In high school, Dr. Morton Greenspoon says, he would stare out the window of his geometry class at Beverly Hills High School and watch the studios make movies. A school photographer, he thought he'd like to make movies himself someday.
His father reluctantly used his connections to get the young Greenspoon a job in the 20th Century Fox mailroom.
"I worked there six months," says Dr. Morton Greenspoon, adding that he didn't have the temperament for working in the industry. "I enrolled at USC and then Southern California College of Optometry. I became an optometrist."
He started out at his father's practice but eventually opened his own office. It was touch and go for a while, he says.
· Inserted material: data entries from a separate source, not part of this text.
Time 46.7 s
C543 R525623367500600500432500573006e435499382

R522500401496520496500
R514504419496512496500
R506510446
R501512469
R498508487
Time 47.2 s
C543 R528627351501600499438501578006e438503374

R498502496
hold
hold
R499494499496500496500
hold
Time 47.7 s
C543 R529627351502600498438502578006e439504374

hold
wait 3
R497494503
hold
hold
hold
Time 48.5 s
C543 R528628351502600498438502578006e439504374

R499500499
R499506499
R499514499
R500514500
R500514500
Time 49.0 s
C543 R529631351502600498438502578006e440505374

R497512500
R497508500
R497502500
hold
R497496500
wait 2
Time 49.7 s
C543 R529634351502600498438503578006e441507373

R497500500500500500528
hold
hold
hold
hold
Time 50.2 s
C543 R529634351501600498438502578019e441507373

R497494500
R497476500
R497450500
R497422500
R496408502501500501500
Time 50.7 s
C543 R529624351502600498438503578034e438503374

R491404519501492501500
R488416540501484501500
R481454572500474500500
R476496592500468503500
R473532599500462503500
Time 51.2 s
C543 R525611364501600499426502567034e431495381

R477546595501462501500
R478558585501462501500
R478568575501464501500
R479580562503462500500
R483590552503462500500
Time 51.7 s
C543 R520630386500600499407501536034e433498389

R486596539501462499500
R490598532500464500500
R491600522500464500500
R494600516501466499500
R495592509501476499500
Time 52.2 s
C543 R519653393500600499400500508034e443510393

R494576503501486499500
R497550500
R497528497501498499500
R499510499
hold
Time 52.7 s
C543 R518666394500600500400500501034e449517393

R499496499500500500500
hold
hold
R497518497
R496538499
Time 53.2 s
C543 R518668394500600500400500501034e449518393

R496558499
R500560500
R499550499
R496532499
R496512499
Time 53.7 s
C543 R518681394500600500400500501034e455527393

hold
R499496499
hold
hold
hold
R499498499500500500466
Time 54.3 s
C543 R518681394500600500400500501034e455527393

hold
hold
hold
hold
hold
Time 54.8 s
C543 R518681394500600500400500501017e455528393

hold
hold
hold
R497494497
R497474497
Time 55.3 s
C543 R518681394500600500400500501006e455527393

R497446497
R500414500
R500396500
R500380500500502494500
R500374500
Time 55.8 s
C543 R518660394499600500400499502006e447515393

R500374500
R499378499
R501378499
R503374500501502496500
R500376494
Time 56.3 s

He got a break, but only after calling every contact he knew in the business.
His first film project was "Broken Arrow" (1951), starring Jimmy Stewart and Debra Page-he made her blue eyes brown with contact lenses so she could play a Native American woman. Perhaps his most challenging project was creating the scleral lenses with a vertical pupil for Michael Jackson's metamorphosis in the "Thriller" video.
The work has given him the opportunity to meet some Hollywood icons. Dr. Morton Greenspoon worked on the film "Flaming Star" (1960) with Elvis Presley, whom he describes as friendly and cooperative. He fit Audrey Hepburn with blind contact lenses in "Wait Until Dark" (1967). She sent him a Christmas card every year after that.